To comply with the IMO requirements for SO_x and NO_x emissions, China’s Ministry of Transport (MOT) issued a document concerning regulations for domestic emission control areas (DECAs) in 2015; this document requires shipowners to adopt new emission reduction technologies.

Currently, two technological options are available for sulphur removal: switching to low-sulphur fuel or installing exhaust gas cleaning systems (EGCS). There are also two technological options available for nitrogen removal: selective catalytic reduction (SCR) uses a catalyst to reduce nitrogen oxides to nitrogen and water, while exhaust gas recirculation (EGR) redirects exhaust gas back into the combustion chamber to lower the engine combustion temperature and control NO_x emissions. Beyond these alternatives, the substitution of conventional fuels with LNG and shore power application are highly recommended. In conclusion, this paper estimates the abatement costs of these six reduction measures: low-sulphur fuel, EGCS, SCR, EGR, shore power application, and LNG.

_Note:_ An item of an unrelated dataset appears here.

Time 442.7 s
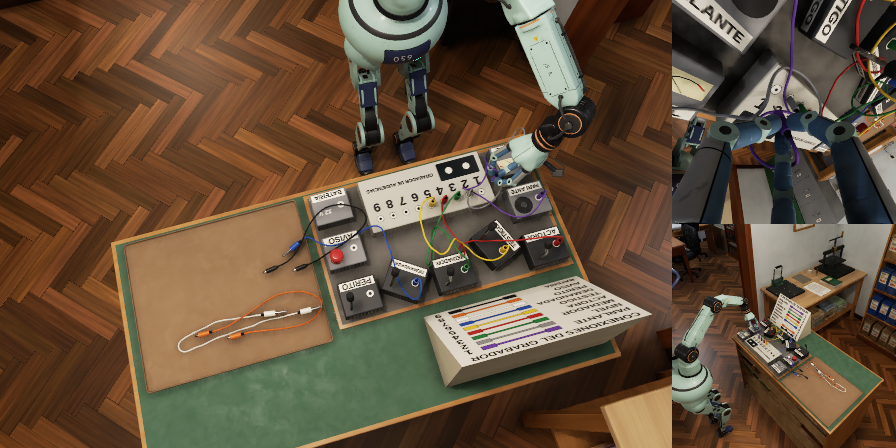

Compared with after-treatment technologies, switching to low-sulphur fuel is the easiest abatement technique to adopt. There are two aspects to abatement costs for switching to low-sulphur fuel. Firstly, existing boiler and diesel engine systems, involving but not limited to fuel supply systems, combustion devices, and monitoring and display systems, have to be retrofitted to be compatible with low-sulphur fuel, and this might entail expenses for shipowners. Second, abatement costs can also result from price differences between fuels with different sulphur content.

Installing a sulphur scrubber in an EGCS can reduce sulphur emissions by 98% (Kristensen, 2012). There are two types of EGCS: wet and dry. Wet types make use of one of two technologies: An open exhaust scrubber that uses seawater as a “detergent” to wash sulphur dioxide emissions or a closed exhaust scrubber that uses alkaline freshwater to reduce sulphur emissions. Dry type scrubbers spray limestone or magnesium oxide directly into a ship’s exhaust gas to reduce sulphur oxide emissions. Installing either type of EGCS can entail significant cost. According to data from the classification society DNV GL (Marcus, 2019), as of Sep 5, 2019, over 3000 ships, both newly built and existing, were scheduled to have scrubbers fitted or already had had systems installed to comply with the IMO 2020 sulphur cap. Due to the cost, storage, loading, purity requirements and other factors associated with magnesium oxide, closed exhaust scrubbers are generally not selected by shipowners, while open desulfurization towers are most welcomed by crew member. The international manufacturers of EGCS systems include Alfa Laval, Wärtsilä, DuPont, Zach, and Mitsubishi. China’s EGCS manufacturers include CSIC 711, Weihai Zhongyuan Shipbuilding Technology Co. Ltd., Shandong Pesen Environmental Technology Co. Ltd., Weihai Puyi Ship Environmental Protection Technology Co. Ltd., and Shanghai Blue Soul Environmental Protection Technology Co. Ltd. According to major manufactures, most shipping companies are taking a wait-and-see attitude towards EGCS systems, particularly because of the impact that installations may have on operations.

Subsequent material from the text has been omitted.